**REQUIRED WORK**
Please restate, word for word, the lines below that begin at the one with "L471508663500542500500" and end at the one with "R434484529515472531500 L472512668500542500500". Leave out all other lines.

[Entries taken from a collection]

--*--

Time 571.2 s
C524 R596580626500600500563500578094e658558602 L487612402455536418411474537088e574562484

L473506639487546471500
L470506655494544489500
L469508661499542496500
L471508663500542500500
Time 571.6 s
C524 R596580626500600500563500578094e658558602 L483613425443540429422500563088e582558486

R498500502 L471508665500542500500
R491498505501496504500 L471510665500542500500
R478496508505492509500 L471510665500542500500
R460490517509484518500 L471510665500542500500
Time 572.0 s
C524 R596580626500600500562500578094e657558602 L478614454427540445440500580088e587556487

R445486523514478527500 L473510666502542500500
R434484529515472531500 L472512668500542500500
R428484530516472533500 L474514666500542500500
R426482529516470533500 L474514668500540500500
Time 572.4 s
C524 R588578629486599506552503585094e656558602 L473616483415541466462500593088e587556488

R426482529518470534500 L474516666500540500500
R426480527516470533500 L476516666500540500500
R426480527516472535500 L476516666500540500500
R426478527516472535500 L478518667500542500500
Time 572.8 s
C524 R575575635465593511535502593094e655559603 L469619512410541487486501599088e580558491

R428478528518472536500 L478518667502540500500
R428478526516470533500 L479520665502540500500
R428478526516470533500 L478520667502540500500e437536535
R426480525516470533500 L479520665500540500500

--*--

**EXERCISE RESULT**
L471508663500542500500
Time 571.6 s
C524 R596580626500600500563500578094e658558602 L483613425443540429422500563088e582558486

R498500502 L471508665500542500500
R491498505501496504500 L471510665500542500500
R478496508505492509500 L471510665500542500500
R460490517509484518500 L471510665500542500500
Time 572.0 s
C524 R596580626500600500562500578094e657558602 L478614454427540445440500580088e587556487

R445486523514478527500 L473510666502542500500
R434484529515472531500 L472512668500542500500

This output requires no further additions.